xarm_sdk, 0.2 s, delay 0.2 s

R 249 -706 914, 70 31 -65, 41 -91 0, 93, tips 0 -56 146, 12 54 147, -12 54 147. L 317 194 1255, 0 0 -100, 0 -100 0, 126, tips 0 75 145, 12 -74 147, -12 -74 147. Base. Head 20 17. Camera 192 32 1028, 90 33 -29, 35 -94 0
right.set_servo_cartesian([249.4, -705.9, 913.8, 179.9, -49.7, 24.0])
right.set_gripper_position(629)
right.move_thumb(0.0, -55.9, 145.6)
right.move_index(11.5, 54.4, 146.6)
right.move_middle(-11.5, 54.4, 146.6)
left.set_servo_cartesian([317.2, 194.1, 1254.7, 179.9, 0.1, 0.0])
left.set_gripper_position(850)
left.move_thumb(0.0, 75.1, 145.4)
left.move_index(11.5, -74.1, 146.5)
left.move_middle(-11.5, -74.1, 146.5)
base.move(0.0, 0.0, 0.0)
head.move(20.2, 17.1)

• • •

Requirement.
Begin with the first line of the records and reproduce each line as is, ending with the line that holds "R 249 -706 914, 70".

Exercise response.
xarm_sdk, 0.2 s, delay 0.2 s

R 249 -706 914, 70 31 -65, 41 -91 0, 93, tips 0 -56 146, 12 54 147, -12 54 147. L 317 194 1255, 0 0 -100, 0 -100 0, 126, tips 0 75 145, 12 -74 147, -12 -74 147. Base. Head 20 17. Camera 192 32 1028, 90 33 -29, 35 -94 0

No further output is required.